A Pesquisa Nacional sobre a População em Situação de Rua, de 2008, é ainda o dado mais abrangente e confiável que se tem sobre a população de rua, que triplicou entre 2014 e 2017. Ela indicava que, em 2008, 67% das pessoas em situação de rua eram negras. Além da precariedade da vida na rua em termos de acesso a serviços e emprego, as pessoas estão ainda sujeitas a violência, a homicídios e, no caso das mulheres, à violência sexual. Em 2017, o Rio foi a terceira capital com maior número de notificações de violência contra pessoas em situação de rua. De todas as notificações do Brasil, a maioria era de violência contra negros (55%) e mulheres (51%). Somente entre março e agosto de 2017 foram registrados 69 assassinatos de pessoas em situação de rua no país e entre 2015 e 2017 foram 673 notificações de violência sexual.
Quantos mais precisam cometer suicídio?
Segundo dados do Ministério da Saúde, a taxa de suicídio entre jovens negros (até 29 anos) é 45% superior a de jovens brancos. Negros sofrem o impacto psicológico do racismo. Além disso, estão muitas vezes mais vulneráveis aos impactos psicológicos da pobreza, da falta de representatividade e pertencimento aos espaços e acúmulo de trabalhos produtivos e reprodutivos, entre outros. Além disso, têm menos acesso a profissionais de saúde mental, seja pelo custo de adquirir tal serviço, seja pelo estigma ou por despreparo dos profissionais para lidar com questões do racismo e mesmo pela pequena presença de profissionais negros no campo.
Algumas pessoas argumentam que o caso do Brasil não envolve um extermínio sistemático e deliberado e que, portanto, não devemos nos engajar no termo genocídio. Mais comum é o uso da palavra “guerra” para caracterizar a violência urbana do Rio de Janeiro, um termo que foi reacendido em 2017 pela criação de um “editorial de guerra” pelo jornal Extra. Essa imagem é reforçada por uma política de segurança pautada na “guerra às drogas” e no abate, endossado pelo governador quando ele diz que a polícia deve abater pessoas que estiverem armadas, em vez de desarmá-las, em um projeto de construção de um inimigo e sua desumanização.
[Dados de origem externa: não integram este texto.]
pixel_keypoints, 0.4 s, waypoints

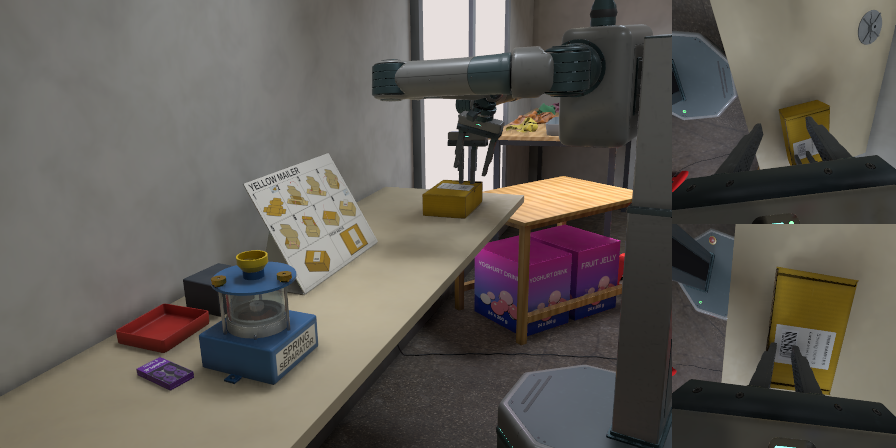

“Guerra” contribui para a legitimação de práticas mais violentas e de crimes que são na realidade cometidos discriminadamente contra negros, pobres e favelados—inclusive pela convocação das forças armadas para atuar em um cenário nacional urbano, como no caso da intervenção militar federal de 2018 e do frequente acionamento do mecanismo de Garantia da Lei e da Ordem (GLO)—e mascarar o fracasso em termos de políticas públicas institucionais ao atribuir a responsabilidade a “inimigos”, que são construídos como sendo irracionais a sanguinários.
Assim, pode-se argumentar que o caso do Brasil aproxima-se mais de um genocídio do que de uma guerra, pois além dos dados apresentados acima, a guerra presume uma mínima igualdade entre as partes, um projeto mútuo de destruição—não pela destruição em si—mas para atingir um objetivo claro. No caso do Brasil, é inegável que negros morrem e são deixados para morrer por serem negros—não só por crimes de ódio e autos de resistência, mas também a morte indireta pela sua manutenção à margem do sistema econômico, a negligência quanto à sua saúde e educação. Esse racismo de Estado, que informa a cor do “inimigo” que é construído, a cor dos corpos cuja morte é aceitável, é prova da intenção que existe por detrás dessas mortes.
Assim, é importante falar de genocídio para gerar pressão, nacional e internacional, para se pensar e cobrar políticas públicas para o enfrentamento desse extermínio, desde políticas de drogas que não sejam racistas, até políticas de saúde voltadas especificamente para a população negra, políticas afirmativas na educação e políticas de enfrentamento do racismo na instituição policial (incluindo a investigação e a punição dos autos de resistência). E sim, reparações.